Hitachi Announces Revision of Business Forecast for the Fiscal 2001 and Decision on Year-End Dividend
Feb 28, 2002 11:49 AM
Tokyo, February 28, 2002 --- Hitachi, Ltd. (TSE:6501/NYSE:HIT) today announced that the Company has revised its business forecast for the year ending March 31, 2002 and has decided not to pay the year-end dividend. The revisions were decided at a meeting of the Board of Directors held today.
1. Revision of business forecast for the fiscal 2001, ending March 31, 2002
(1) Business forecast / Consolidated
In millions of yen. Year-on-year comparison shown as percentage.
Factors relating to the revision of the forecast > The sluggish demand in IT-related products and deterioration of the Japanese economy has significantly affected the Company's business, especially for the electronic devices such as semiconductors and displays, electronics-related materials, telecommunication systems for carriers, construction machinery, industrial components and equipment businesses. Due to this, the Company is expecting lower results than the previous forecast.

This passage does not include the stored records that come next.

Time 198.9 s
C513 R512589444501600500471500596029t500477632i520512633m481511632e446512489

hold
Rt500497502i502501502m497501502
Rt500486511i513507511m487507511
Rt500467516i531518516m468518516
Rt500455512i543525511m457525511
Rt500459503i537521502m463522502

As for other deductions, the Company plans to post 134 billion yen for restructuring charges, including those for worldwide restructuring in semiconductor business, withdrawal from cathode ray tubes for PC monitors, restructuring of digital media business outside of Japan, streamlining of telecommunication systems business for the U.S. market and streamlining measures taken in high functional materials and components business. A 146 billion yen charge is also planned primarily for special termination benefits, including 67 billion yen related to the early retirement plan introduced in the parent company. Due to the sluggishness in the stock market, the Company plans to post securities-related loss of 84 billion yen mainly for impairment loss.

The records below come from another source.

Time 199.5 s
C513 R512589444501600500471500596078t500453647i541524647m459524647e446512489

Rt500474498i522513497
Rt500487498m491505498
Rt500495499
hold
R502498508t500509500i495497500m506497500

Factors relating to the revision of the forecast > Net sales is expected to reach the previous forecast. However, operating loss is expected to expand due to sluggishness in such businesses as electronic devices, digital media and consumer products.
The Company plans to post an extraordinary loss, including 90 billion yen restructuring charges for semiconductor, displays and digital media businesses; 80 billion yen for such costs as special termination benefits for the early retirement plan; and 86 billion yen for impairment loss on securities.
2. Year-end dividend for the fiscal 2001, ending March 31, 2002
In view of the decline in business results, the year-end dividend is not to be paid.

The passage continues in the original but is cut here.